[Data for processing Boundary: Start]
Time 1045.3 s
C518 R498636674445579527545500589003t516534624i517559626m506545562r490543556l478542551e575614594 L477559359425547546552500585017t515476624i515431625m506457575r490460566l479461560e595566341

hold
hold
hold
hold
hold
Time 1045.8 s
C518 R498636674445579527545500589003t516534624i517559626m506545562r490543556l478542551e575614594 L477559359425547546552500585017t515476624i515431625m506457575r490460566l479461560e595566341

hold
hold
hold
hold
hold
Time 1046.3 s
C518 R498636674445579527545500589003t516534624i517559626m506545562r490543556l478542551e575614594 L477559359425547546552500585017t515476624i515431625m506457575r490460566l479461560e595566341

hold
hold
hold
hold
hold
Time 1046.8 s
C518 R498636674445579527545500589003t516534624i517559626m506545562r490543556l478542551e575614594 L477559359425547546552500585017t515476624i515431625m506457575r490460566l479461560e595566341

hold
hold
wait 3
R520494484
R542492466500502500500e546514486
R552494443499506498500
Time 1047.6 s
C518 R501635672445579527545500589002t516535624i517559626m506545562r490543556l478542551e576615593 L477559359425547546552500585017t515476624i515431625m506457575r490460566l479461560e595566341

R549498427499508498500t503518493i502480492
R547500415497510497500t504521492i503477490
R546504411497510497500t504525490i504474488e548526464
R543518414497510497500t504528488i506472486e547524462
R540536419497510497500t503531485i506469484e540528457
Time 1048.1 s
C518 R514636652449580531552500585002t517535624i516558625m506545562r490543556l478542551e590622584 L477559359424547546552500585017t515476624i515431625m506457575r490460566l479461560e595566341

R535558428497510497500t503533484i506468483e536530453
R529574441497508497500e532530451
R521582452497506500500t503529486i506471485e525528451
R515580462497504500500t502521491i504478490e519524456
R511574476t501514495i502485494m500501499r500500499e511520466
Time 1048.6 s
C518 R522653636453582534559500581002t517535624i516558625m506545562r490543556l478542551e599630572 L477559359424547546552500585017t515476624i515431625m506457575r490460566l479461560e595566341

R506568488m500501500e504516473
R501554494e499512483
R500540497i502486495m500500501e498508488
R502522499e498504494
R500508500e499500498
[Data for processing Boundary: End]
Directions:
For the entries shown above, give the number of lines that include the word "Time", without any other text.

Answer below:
7